To prove it, let’s run MTR simultaneously to the instance, one using its provider supplied address (left) and one using our prefix above. For brevity - this is shown just for IPv4:

MTR showing two routes to the same instance from Helsinki to Stockholm.

Despite there being two distinctly different target IPs here - they are indeed the same destination - and have very different routes to get there from the origin.

Let’s update the map:

And our table from earlier:

Source ISP Stockholm - Before (ms) Stockholm - After (ms)
DNA - IPv4 38.6 8.1
DNA - IPv6 27.9 8.3
Telia (5G) - IPv4 98.5 51.6
Telia (5G) - IPv6 58.3 57.1
Hetzner VPS (Helsinki) - IPv4 39.2 8.1
Hetzner VPS (Helsinki) - IPv6 38.8 8.1

Conclusion

Here I learned that, especially when running an anycast style network, carefully controlling the places where the prefixes are announced (more aren’t always better!) is essential for making sure that the optimal node responds to the network traffic. These improvements shown here also depend on the networking decisions of the source networks remaining consistent. If, for example, Hetzner stopped peering with SweHosting in Stockholm - it’s possible that the performance might actually be degraded by these changes.

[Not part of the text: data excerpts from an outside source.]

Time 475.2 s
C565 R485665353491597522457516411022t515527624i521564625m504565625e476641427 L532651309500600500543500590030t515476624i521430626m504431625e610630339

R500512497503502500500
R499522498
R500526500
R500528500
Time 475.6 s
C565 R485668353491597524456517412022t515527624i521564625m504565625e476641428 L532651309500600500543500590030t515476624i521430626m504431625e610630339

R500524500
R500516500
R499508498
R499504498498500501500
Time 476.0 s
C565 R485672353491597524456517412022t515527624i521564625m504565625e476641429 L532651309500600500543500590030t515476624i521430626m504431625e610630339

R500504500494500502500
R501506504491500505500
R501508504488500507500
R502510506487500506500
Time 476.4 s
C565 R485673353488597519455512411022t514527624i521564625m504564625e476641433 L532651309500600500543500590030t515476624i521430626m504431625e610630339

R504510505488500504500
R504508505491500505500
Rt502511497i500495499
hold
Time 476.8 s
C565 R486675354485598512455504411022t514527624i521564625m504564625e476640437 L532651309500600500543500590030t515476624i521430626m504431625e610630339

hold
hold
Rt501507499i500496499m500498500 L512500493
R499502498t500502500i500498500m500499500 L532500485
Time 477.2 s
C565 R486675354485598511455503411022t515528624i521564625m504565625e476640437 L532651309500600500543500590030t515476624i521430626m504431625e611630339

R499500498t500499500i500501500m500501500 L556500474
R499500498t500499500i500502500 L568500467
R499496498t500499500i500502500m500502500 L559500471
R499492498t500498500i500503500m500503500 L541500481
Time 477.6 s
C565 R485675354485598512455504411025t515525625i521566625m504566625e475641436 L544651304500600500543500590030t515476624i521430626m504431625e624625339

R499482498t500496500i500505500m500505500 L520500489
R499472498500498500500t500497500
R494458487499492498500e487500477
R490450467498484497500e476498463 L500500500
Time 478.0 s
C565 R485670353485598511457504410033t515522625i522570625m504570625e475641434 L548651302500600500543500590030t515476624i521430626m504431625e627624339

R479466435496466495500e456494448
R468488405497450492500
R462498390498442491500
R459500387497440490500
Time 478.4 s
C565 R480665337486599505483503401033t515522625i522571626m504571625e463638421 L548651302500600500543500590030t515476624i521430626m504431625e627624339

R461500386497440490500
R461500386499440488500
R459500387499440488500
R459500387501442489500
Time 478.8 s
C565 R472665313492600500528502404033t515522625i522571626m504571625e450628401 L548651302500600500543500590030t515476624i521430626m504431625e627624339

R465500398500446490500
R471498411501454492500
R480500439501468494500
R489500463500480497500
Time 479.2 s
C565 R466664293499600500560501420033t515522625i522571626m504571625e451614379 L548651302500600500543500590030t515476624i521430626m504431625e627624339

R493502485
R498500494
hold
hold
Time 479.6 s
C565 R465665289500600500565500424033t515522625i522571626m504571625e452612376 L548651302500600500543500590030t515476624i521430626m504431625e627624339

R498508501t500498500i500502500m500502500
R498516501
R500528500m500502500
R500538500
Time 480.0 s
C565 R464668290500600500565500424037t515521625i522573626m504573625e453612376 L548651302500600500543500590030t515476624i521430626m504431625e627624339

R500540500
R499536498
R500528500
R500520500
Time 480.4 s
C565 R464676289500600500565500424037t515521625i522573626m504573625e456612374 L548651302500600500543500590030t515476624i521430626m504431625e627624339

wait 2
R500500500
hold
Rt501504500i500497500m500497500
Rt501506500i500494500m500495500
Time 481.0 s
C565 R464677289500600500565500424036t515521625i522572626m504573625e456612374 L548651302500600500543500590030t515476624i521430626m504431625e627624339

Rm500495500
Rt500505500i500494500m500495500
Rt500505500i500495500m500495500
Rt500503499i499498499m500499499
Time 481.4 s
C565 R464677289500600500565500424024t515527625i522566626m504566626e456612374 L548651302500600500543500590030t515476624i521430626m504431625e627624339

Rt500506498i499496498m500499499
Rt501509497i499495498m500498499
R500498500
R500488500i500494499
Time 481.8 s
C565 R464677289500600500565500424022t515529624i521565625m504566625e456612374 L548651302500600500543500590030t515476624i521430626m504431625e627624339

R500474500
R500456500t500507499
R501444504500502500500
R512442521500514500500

Although I haven’t tried it out yet, I can also believe that in densely served areas, actually going further away - in terms of network hops and distance, might reduce network latency in order to take advantage of higher bandwidth connections between the source and the destination.

As a next step, I’d like to go further and figure out the fastest way across my network when handing off to another network. Can I use my network of PoPs to take packets originating from one router, but destined for a network outside of my control, and pass them across the internet in a quicker way than what my ISP would do?